Muchos picaron en la sartén, pero ninguno más bien que un hidalgo granadino, hombre de tanta calidad que estaban los papeles de su nobleza, ya que no en los archivos de Simancas, en la Inquisición de Córdova. Éste, pues, que descendía de ciudadanos de Jerusalén y tenía su solar en las montañas de Judea, sacó, por servicio suyo, de las cárceles obscuras donde había largo tiempo que vivía aprisionado, su dinero: vieron la luz del cielo sus doblones y supieron en qué parte de Madrid estaba la Platería y Puerta de Guadalajara, quedándose mucha cantidad de ellos en ella. Este mezquino ensanchó el ánimo y arrojó por la tierra la gruesa hacienda que había adquirido desde los humildes principios de tendero de aceite y vinagre, papel y agujetas de perro; y él, que fue escaso con su persona y se negó muchas veces aquello por que forzosamente ejecuta la naturaleza para la comida y el vestido, entonces liberal, ocupó sus cofres de ricas galas; los escritorios, de costosas joyas; las paredes, en invierno, de paños herejes flamencos, y en verano, de telas católicas milanesas. Diole tantas camas como colgaduras y tantos estrados como camas. La holanda se la metía a piezas, el lienzo a cargas. Tenía, solamente para regalarla, en todas las partes correspondientes: de Portugal le enviaban olores atractivos, costosos dulces, barros golosos; de Venecia, generosos vidrios; de Galicia, pescados; de la Montaña, perniles; de Sevilla, aceitunas; de Aragón, frutas; de Barcelona, estuches. En haciéndose en la plaza cualquier fiesta, le alquilaba la mejor ventana. Sustentaba un coche, por su servicio, que todos los días, por las mañanas a las siete y por las tardes a las dos, se le clavaban a sus puertas por si quería salir de casa. No había bello jardín o casa de recreación en la Corte que para ella tuviese llave. Todos le concedían paso franco porque la diligencia del pobre amante se ocupaba sólo en solicitarle su gusto. Agradábase Montúfar mucho del trato de este caballero cuyos pasados trajeron la cruz del Santo Pescador. Echábale muchas bendiciones cada día, porque cuando estaba a la mesa y comía alguna cosa de particular regalo, decía: "¡bien haya quien tal envío!" Cuando se sentaba en la silla, decía: "¡bien haya quien tal me dio!" Cuando miraba a la colgadura: "¡bien haya quien tanto bien me hizo!" Al fin, no había trasto en casa que no le diese ocasión para cubrirle de bendiciones.

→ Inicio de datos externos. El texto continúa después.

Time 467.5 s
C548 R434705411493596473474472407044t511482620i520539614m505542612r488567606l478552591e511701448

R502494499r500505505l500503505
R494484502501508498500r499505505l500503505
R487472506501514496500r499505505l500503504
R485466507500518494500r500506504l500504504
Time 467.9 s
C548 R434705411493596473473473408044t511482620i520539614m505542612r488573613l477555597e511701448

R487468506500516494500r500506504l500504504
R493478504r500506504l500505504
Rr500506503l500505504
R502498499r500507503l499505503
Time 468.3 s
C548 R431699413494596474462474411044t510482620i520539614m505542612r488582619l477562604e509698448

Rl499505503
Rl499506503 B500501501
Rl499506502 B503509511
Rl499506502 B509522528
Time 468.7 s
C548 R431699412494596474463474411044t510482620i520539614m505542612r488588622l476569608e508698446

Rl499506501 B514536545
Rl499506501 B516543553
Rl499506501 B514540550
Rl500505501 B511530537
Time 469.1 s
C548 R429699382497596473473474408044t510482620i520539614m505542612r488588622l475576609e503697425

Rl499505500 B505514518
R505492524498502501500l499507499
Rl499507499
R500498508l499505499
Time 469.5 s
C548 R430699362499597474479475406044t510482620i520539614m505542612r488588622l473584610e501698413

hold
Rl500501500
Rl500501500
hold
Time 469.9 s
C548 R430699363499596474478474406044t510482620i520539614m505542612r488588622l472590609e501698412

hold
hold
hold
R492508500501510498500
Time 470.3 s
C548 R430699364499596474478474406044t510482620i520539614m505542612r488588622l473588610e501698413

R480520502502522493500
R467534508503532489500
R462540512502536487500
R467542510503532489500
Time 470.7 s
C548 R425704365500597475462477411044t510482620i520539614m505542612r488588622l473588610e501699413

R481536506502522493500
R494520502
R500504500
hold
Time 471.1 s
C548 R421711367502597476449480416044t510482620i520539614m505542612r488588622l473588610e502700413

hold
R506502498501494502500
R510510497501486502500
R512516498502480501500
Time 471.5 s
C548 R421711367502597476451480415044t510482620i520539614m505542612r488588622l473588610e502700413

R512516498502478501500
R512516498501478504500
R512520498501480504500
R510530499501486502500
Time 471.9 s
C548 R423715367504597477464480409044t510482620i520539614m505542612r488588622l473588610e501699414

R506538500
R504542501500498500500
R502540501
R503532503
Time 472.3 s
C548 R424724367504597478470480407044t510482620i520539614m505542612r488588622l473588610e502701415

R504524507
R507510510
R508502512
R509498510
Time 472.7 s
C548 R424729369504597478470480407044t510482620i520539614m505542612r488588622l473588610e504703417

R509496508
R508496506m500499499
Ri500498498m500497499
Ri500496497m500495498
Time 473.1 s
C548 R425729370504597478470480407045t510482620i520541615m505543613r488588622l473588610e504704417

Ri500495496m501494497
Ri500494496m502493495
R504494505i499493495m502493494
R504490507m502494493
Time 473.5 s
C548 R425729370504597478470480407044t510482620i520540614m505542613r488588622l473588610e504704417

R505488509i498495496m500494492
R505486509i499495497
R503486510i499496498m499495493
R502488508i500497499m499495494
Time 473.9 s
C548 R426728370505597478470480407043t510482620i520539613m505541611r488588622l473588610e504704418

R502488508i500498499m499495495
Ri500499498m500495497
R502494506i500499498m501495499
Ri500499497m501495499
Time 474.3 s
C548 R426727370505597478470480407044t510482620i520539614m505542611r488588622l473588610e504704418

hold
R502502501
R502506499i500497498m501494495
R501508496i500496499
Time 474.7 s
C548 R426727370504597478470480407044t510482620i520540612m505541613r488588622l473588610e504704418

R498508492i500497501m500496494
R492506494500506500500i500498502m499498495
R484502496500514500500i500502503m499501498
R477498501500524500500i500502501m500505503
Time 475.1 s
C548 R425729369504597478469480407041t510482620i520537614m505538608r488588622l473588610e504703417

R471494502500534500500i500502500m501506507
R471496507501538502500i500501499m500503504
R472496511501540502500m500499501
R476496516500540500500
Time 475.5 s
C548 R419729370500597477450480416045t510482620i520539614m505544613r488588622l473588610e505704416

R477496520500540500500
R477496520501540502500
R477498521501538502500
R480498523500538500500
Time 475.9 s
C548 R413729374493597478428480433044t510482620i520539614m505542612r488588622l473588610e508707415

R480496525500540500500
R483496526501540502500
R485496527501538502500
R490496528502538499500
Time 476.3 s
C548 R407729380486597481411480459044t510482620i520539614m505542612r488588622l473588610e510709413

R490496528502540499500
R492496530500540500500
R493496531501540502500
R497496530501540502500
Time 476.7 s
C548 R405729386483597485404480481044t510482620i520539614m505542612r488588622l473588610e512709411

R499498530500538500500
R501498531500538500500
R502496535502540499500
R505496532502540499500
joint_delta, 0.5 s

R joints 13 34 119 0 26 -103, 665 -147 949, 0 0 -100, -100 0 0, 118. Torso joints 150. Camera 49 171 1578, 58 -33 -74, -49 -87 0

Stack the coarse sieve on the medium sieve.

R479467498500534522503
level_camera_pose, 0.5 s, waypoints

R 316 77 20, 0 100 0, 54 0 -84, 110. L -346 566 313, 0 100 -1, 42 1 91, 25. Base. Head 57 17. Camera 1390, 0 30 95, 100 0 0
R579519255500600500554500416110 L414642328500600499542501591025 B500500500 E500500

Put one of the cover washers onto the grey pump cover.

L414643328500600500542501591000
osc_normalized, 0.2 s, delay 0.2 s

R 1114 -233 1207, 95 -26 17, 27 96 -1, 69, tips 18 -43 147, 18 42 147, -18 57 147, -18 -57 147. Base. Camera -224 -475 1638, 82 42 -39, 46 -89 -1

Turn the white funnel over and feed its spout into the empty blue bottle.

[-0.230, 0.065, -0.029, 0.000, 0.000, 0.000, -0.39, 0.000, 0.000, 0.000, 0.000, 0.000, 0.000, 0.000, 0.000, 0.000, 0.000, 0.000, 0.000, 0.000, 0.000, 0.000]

Reíasele la fortuna y mirábale apacible al honrado paciente, hasta que un día se volvió el viento, y el mar, que estaba leche, bramó con espantosa borrasca. Vio que Elena admitía la conversación de un mozuelo inútil, de estos que toman siempre a la una de la noche pesadumbre con las esquinas y juran después a la mañana que las mellas que hicieron a su espada procedieron de dar muchas cuchilladas en los broqueles de su contrario. Advirtióla una y muchas veces que no lo hiciese; pero como ella perseverase, y tanto que, de celoso y corrido, volvió las espaldas a más no poder el caballero del aspa, sacándola al campo un día por engaño, Montúfar tomó satisfacción imitando el castigo que hizo en ella y en la ya difunta Méndez camino de Burgos.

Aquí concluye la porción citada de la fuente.